Elizabeth Wettlaufer à Woodstock, en Ontario, en juin 2017

Des défaillances systémiques ont permis à une infirmière ontarienne de tuer huit patients

WOODSTOCK, Ont. - Une commission chargée d’examiner le cas de l’infirmière qui a reconnu avoir tué huit patients en Ontario conclut que des défaillances systémiques dans les soins de longue durée ont permis à Elizabeth Wettlaufer de commettre ses crimes sans éveiller le moindre soupçon.

Dans un rapport publié mercredi, la commission d’enquête, présidée par la juge Eileen Gillese, conclut que ces défaillances systémiques résultent en partie d’un manque de vigilance quant au risque que des membres du personnel puissent délibérément s’en prendre à des patients dans les centres d’hébergement et de soins de longue durée.

«Il semble que personne, dans le système de soins de longue durée, n’ait envisagé même la possibilité qu’un prestataire de soins de santé puisse faire du mal à des personnes de son propre chef et, par conséquent, personne ne s’en est inquiété ou n’a pris de mesures pour le prévenir», a déclaré la commissaire Gillese, mercredi matin, en déposant le rapport en quatre volumes.

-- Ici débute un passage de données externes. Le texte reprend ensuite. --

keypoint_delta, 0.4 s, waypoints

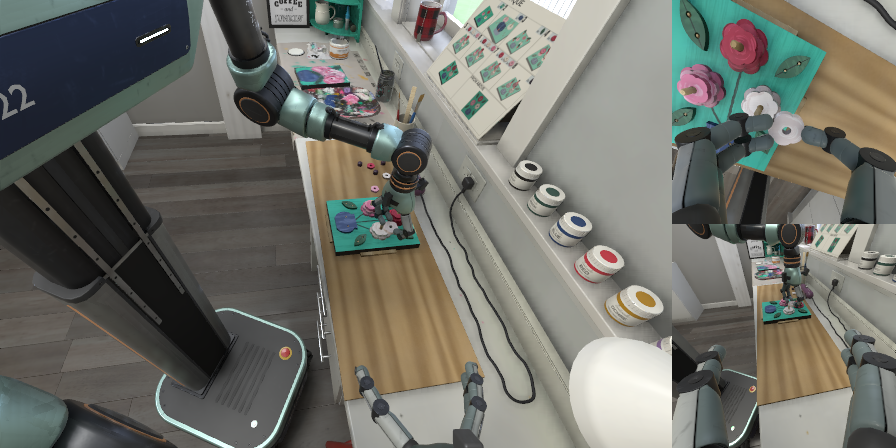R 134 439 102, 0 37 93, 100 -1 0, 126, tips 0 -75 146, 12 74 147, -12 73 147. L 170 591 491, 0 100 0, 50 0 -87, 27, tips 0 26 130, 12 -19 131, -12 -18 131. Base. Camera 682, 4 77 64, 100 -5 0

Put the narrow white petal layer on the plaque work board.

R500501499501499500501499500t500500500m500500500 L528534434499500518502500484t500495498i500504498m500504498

Elizabeth Wettlaufer purge une peine de prison à vie après avoir plaidé coupable en 2017 des meurtres de huit patients, par surdose d’insuline, et de tentative de meurtre de quatre autres. Après deux ans de travaux, la commission formule 91 recommandations visant à prévenir de tels crimes, notamment la sensibilisation du public sur la possibilité que des membres du personnel puissent s’en prendre à des patients.

On recommande également que les décès de patients dans les établissements de soins de longue durée fassent plus souvent l’objet d’enquêtes formelles du coroner en chef ou du service de médecine légale de l’Ontario. Le formulaire rempli par les établissements après le décès d’un patient devrait aussi être repensé pour contenir plus d’informations et être soumis par voie électronique aux autorités, afin que des tendances inhabituelles puissent être rapidement repérées.

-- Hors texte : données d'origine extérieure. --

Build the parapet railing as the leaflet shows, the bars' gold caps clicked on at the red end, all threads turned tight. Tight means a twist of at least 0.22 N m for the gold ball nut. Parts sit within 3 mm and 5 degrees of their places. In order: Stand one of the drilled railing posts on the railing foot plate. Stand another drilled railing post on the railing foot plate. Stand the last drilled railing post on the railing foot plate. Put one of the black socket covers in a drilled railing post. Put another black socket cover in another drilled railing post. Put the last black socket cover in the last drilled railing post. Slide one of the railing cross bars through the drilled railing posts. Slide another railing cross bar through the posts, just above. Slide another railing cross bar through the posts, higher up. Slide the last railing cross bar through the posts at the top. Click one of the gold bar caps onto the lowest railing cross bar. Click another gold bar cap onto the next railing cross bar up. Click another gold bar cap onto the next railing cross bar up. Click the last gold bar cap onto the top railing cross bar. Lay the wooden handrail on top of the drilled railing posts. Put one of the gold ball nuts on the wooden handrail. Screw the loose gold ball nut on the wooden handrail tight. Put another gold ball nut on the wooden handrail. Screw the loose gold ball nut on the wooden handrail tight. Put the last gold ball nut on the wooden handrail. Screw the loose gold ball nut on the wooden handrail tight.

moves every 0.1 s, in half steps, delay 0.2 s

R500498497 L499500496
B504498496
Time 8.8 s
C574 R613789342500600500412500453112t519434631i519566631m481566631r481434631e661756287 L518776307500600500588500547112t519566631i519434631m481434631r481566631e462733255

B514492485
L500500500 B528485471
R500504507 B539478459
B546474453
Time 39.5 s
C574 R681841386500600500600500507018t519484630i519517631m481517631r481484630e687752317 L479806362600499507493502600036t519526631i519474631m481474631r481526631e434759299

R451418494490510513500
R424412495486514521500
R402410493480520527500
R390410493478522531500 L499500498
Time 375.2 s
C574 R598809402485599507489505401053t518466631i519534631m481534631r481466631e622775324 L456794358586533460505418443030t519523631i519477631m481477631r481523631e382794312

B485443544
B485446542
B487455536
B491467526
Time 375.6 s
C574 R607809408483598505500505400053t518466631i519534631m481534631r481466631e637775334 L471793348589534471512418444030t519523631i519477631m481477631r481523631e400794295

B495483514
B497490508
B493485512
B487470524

On recommande par ailleurs des mesures pour rendre plus difficile le détournement de médicaments par des employés. La commission demande d’ailleurs au ministère de la Santé de l’Ontario de lancer un programme triennal permettant à chacun des quelque 600 centres de soins de longue durée de recevoir une subvention de 50 000 $ à 200 000 $ afin d’accroître la surveillance des médicaments et d’utiliser la technologie pour améliorer leur suivi.

Vérification d’antécédents

Afin de garantir des effectifs suffisants dans les centres de soins de longue durée, la province devrait par ailleurs mener une étude pour déterminer le nombre d’employés requis pour chaque poste et déposer un rapport le 31 juillet de l’an prochain, recommande la commission. Les établissements devraient également adopter un processus d’embauche impliquant des vérifications approfondies des références et des antécédents lorsqu’un candidat présente des lacunes dans son CV ou qu’il a été licencié d’un emploi précédent, conclut la commission.

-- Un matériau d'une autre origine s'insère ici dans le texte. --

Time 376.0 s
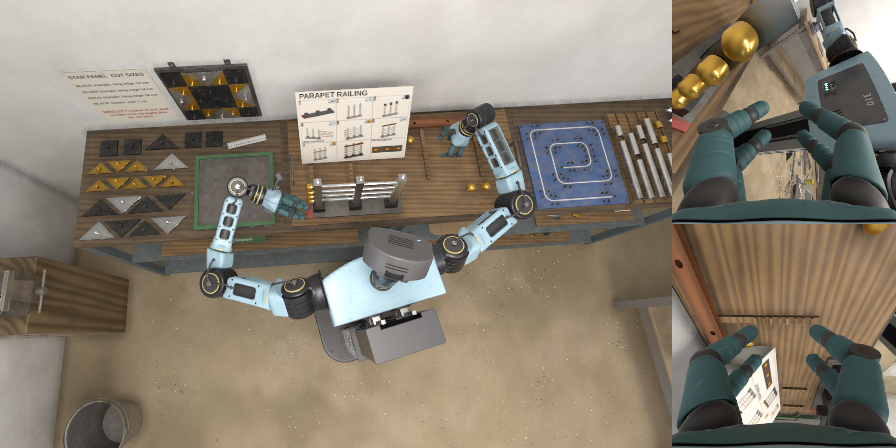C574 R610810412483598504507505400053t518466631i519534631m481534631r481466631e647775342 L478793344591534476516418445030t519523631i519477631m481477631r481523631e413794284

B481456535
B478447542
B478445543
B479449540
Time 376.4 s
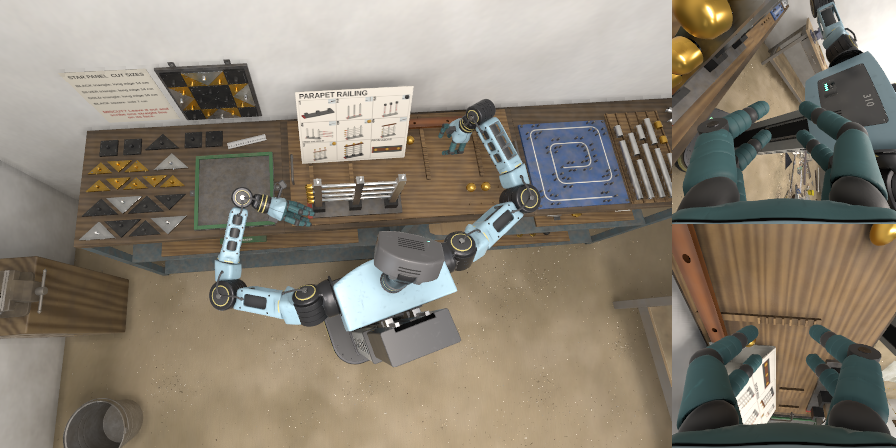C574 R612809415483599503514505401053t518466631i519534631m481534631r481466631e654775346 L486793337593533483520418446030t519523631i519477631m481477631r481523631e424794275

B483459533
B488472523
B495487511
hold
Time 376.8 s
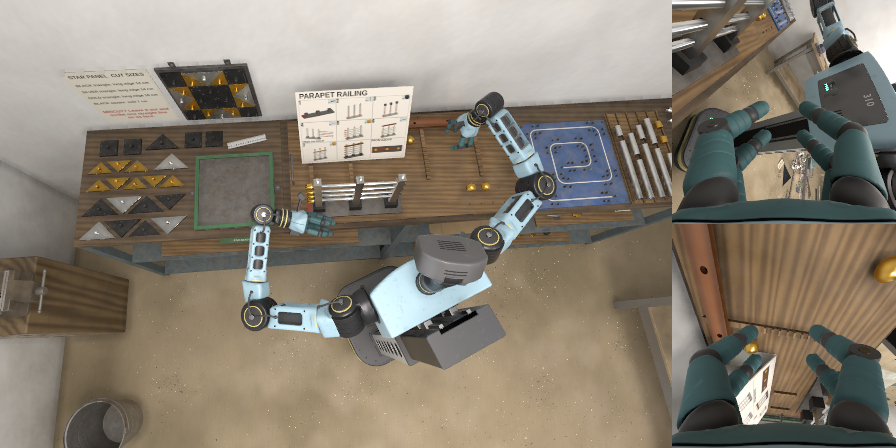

Sept des patients tués par Elizabeth Wettlaufer étaient des résidents du centre Caressant Care à Woodstock, en Ontario. L’infirmière a été finalement congédiée de cet établissement en 2014 après de multiples erreurs de médication, mais elle a été plus tard embauchée par le centre de soins Meadow Park à London, en Ontario, où elle a tué une femme de 75 ans. Elle a ensuite injecté de l’insuline à un patient de Paris, en Ontario, et à un autre à domicile; ces deux patients ont toutefois survécu.

La commission soutient que plusieurs de ses recommandations sont peu ou pas coûteuses; quant aux autres, leur coût est proportionnel à la menace posée par un éventuel tueur en série qui sévirait dans le système de soins de santé. «La publication de ce rapport nous oblige, en tant que société, à décider si nous sommes disposés à investir les ressources financières nécessaires pour améliorer non seulement la sécurité des Ontariens âgés, mais également leur qualité de vie», estime la commission.

Le gouvernement devrait faire rapport dans un an sur les mesures qu’il a prises pour donner suite aux recommandations et devrait aussi offrir gratuitement de l’aide aux familles des victimes pendant deux ans.